- Location of Samara Oblast in Russia
- Location: Tolyatti, Samara Oblast, Russia
- Date: 31 October 2007
- Target: Bus
- Weapons: Bomb
- Deaths: 8 (including the bomber)
- Injured: about 50
- Perpetrator: Evgeny Vakhrushev
- Motive: Unknown

= Tolyatti bus bombing =

Terrorist attack that happened 31 October 2007 in Tolyatti, Russia

Location of Tolyatti in Samara Oblast

The Tolyatti bus bombing occurred on 31 October 2007, during the morning rush hour when a bomb exploded on a passenger bus in Tolyatti, a city in Samara Oblast, Russia.

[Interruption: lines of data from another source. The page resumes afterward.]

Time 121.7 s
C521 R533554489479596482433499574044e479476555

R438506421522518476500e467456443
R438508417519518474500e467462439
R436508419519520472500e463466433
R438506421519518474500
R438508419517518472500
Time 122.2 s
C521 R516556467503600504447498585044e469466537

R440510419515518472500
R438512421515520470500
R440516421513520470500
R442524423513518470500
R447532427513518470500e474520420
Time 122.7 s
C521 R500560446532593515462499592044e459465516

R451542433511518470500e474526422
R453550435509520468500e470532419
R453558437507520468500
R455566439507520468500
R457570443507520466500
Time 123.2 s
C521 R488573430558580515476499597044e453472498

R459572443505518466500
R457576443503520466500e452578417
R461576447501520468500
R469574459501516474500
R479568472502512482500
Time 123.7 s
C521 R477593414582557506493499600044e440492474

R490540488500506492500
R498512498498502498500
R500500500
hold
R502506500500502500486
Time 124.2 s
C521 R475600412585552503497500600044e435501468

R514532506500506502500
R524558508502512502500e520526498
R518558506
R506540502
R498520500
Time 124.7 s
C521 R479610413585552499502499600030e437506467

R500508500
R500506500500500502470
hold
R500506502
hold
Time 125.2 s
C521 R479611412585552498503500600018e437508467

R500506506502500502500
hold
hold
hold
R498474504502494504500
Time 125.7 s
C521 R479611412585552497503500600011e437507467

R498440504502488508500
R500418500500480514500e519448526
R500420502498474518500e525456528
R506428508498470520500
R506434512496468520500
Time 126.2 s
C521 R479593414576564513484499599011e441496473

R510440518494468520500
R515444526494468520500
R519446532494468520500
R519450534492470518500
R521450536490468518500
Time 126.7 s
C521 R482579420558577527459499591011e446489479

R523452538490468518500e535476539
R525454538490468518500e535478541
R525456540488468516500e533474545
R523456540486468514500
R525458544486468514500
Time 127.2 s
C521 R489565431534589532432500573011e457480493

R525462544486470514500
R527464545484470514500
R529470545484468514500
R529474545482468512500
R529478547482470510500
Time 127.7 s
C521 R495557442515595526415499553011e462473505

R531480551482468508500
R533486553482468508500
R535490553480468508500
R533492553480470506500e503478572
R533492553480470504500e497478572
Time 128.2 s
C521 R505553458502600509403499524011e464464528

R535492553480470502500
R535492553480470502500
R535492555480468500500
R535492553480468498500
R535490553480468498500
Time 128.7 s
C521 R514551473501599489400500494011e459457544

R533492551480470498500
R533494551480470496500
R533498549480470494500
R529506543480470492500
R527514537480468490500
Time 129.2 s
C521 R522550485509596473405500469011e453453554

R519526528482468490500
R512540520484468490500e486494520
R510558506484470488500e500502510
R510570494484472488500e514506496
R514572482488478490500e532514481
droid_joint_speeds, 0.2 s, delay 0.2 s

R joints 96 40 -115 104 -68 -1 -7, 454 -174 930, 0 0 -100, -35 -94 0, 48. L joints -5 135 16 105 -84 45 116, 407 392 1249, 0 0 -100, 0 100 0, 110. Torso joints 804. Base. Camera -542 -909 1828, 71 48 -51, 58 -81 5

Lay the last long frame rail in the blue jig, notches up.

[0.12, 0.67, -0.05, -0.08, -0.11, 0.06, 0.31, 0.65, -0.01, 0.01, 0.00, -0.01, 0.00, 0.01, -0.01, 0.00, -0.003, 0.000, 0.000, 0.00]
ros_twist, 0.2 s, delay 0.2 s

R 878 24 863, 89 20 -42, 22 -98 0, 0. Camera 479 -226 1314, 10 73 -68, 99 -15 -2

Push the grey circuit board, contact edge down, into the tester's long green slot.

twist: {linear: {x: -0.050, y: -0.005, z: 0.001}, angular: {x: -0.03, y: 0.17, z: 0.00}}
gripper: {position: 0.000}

The blast killed at least eight people and injured about 50 in what Irina Doroshenko, a spokeswoman for the investigative wing of the local prosecutor's office, said could be a terrorist attack. At the beginning of the investigation, it was believed to be the work of terrorists from the North Caucasian Federal District. Early reports indicated possible involvement of Chechen terrorist Doku Umarov. However, the officials later named a 21-year-old Evgeny Vakhrushev, who also died in the blast, as the only person to be responsible for the tragedy.

The explosion happened near a bus stop in the city center as people were heading to work.